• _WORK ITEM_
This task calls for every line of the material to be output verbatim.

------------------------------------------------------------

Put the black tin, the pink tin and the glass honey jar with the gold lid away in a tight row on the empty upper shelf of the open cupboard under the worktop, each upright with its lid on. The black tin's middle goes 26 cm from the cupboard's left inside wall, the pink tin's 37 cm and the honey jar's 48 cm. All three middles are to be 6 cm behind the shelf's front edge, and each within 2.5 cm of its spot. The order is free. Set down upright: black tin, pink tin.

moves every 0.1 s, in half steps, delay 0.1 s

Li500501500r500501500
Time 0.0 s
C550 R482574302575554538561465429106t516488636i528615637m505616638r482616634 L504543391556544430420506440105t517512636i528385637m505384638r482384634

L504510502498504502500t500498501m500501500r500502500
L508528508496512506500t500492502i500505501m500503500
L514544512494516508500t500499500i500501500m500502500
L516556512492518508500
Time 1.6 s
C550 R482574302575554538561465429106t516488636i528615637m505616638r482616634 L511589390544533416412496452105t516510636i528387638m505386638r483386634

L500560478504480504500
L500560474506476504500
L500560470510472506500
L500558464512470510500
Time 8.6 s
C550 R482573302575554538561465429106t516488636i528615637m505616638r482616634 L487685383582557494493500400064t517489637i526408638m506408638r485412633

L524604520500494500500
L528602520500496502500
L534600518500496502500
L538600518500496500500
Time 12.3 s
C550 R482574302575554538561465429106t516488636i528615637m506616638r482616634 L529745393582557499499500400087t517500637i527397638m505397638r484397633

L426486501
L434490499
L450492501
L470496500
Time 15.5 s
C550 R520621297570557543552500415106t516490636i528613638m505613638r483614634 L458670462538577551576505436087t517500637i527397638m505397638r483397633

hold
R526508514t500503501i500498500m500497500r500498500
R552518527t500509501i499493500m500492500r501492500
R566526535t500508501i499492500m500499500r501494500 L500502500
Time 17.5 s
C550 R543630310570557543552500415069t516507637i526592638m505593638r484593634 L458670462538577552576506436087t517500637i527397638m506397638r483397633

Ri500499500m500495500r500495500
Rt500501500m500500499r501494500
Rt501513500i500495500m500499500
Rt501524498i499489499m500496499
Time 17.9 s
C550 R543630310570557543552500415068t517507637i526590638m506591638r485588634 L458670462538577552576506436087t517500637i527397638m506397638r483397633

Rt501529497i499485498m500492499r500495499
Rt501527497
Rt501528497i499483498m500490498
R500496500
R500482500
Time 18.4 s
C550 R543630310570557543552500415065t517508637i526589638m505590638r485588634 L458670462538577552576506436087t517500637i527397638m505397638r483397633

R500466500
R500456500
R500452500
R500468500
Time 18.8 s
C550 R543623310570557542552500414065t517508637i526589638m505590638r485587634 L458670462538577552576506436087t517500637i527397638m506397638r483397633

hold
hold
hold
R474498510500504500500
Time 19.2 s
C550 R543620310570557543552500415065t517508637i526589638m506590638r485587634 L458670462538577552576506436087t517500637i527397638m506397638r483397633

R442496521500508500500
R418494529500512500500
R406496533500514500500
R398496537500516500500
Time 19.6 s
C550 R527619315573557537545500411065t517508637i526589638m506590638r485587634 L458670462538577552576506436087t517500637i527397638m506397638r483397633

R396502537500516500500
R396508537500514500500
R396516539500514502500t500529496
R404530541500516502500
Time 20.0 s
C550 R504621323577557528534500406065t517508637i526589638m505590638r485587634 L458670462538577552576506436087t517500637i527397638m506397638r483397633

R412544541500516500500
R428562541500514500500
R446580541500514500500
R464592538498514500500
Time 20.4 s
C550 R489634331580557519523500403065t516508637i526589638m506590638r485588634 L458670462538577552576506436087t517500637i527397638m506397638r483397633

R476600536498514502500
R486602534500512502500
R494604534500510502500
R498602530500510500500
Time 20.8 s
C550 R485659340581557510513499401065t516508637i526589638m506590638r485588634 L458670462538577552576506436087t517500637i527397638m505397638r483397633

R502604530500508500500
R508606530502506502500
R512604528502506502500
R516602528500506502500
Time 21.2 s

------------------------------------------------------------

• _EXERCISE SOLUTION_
Put the black tin, the pink tin and the glass honey jar with the gold lid away in a tight row on the empty upper shelf of the open cupboard under the worktop, each upright with its lid on. The black tin's middle goes 26 cm from the cupboard's left inside wall, the pink tin's 37 cm and the honey jar's 48 cm. All three middles are to be 6 cm behind the shelf's front edge, and each within 2.5 cm of its spot. The order is free. Set down upright: black tin, pink tin.

moves every 0.1 s, in half steps, delay 0.1 s

Li500501500r500501500
Time 0.0 s
C550 R482574302575554538561465429106t516488636i528615637m505616638r482616634 L504543391556544430420506440105t517512636i528385637m505384638r482384634

L504510502498504502500t500498501m500501500r500502500
L508528508496512506500t500492502i500505501m500503500
L514544512494516508500t500499500i500501500m500502500
L516556512492518508500
Time 1.6 s
C550 R482574302575554538561465429106t516488636i528615637m505616638r482616634 L511589390544533416412496452105t516510636i528387638m505386638r483386634

L500560478504480504500
L500560474506476504500
L500560470510472506500
L500558464512470510500
Time 8.6 s
C550 R482573302575554538561465429106t516488636i528615637m505616638r482616634 L487685383582557494493500400064t517489637i526408638m506408638r485412633

L524604520500494500500
L528602520500496502500
L534600518500496502500
L538600518500496500500
Time 12.3 s
C550 R482574302575554538561465429106t516488636i528615637m506616638r482616634 L529745393582557499499500400087t517500637i527397638m505397638r484397633

L426486501
L434490499
L450492501
L470496500
Time 15.5 s
C550 R520621297570557543552500415106t516490636i528613638m505613638r483614634 L458670462538577551576505436087t517500637i527397638m505397638r483397633

hold
R526508514t500503501i500498500m500497500r500498500
R552518527t500509501i499493500m500492500r501492500
R566526535t500508501i499492500m500499500r501494500 L500502500
Time 17.5 s
C550 R543630310570557543552500415069t516507637i526592638m505593638r484593634 L458670462538577552576506436087t517500637i527397638m506397638r483397633

Ri500499500m500495500r500495500
Rt500501500m500500499r501494500
Rt501513500i500495500m500499500
Rt501524498i499489499m500496499
Time 17.9 s
C550 R543630310570557543552500415068t517507637i526590638m506591638r485588634 L458670462538577552576506436087t517500637i527397638m506397638r483397633

Rt501529497i499485498m500492499r500495499
Rt501527497
Rt501528497i499483498m500490498
R500496500
R500482500
Time 18.4 s
C550 R543630310570557543552500415065t517508637i526589638m505590638r485588634 L458670462538577552576506436087t517500637i527397638m505397638r483397633

R500466500
R500456500
R500452500
R500468500
Time 18.8 s
C550 R543623310570557542552500414065t517508637i526589638m505590638r485587634 L458670462538577552576506436087t517500637i527397638m506397638r483397633

hold
hold
hold
R474498510500504500500
Time 19.2 s
C550 R543620310570557543552500415065t517508637i526589638m506590638r485587634 L458670462538577552576506436087t517500637i527397638m506397638r483397633

R442496521500508500500
R418494529500512500500
R406496533500514500500
R398496537500516500500
Time 19.6 s
C550 R527619315573557537545500411065t517508637i526589638m506590638r485587634 L458670462538577552576506436087t517500637i527397638m506397638r483397633

R396502537500516500500
R396508537500514500500
R396516539500514502500t500529496
R404530541500516502500
Time 20.0 s
C550 R504621323577557528534500406065t517508637i526589638m505590638r485587634 L458670462538577552576506436087t517500637i527397638m506397638r483397633

R412544541500516500500
R428562541500514500500
R446580541500514500500
R464592538498514500500
Time 20.4 s
C550 R489634331580557519523500403065t516508637i526589638m506590638r485588634 L458670462538577552576506436087t517500637i527397638m506397638r483397633

R476600536498514502500
R486602534500512502500
R494604534500510502500
R498602530500510500500
Time 20.8 s
C550 R485659340581557510513499401065t516508637i526589638m506590638r485588634 L458670462538577552576506436087t517500637i527397638m505397638r483397633

R502604530500508500500
R508606530502506502500
R512604528502506502500
R516602528500506502500
Time 21.2 s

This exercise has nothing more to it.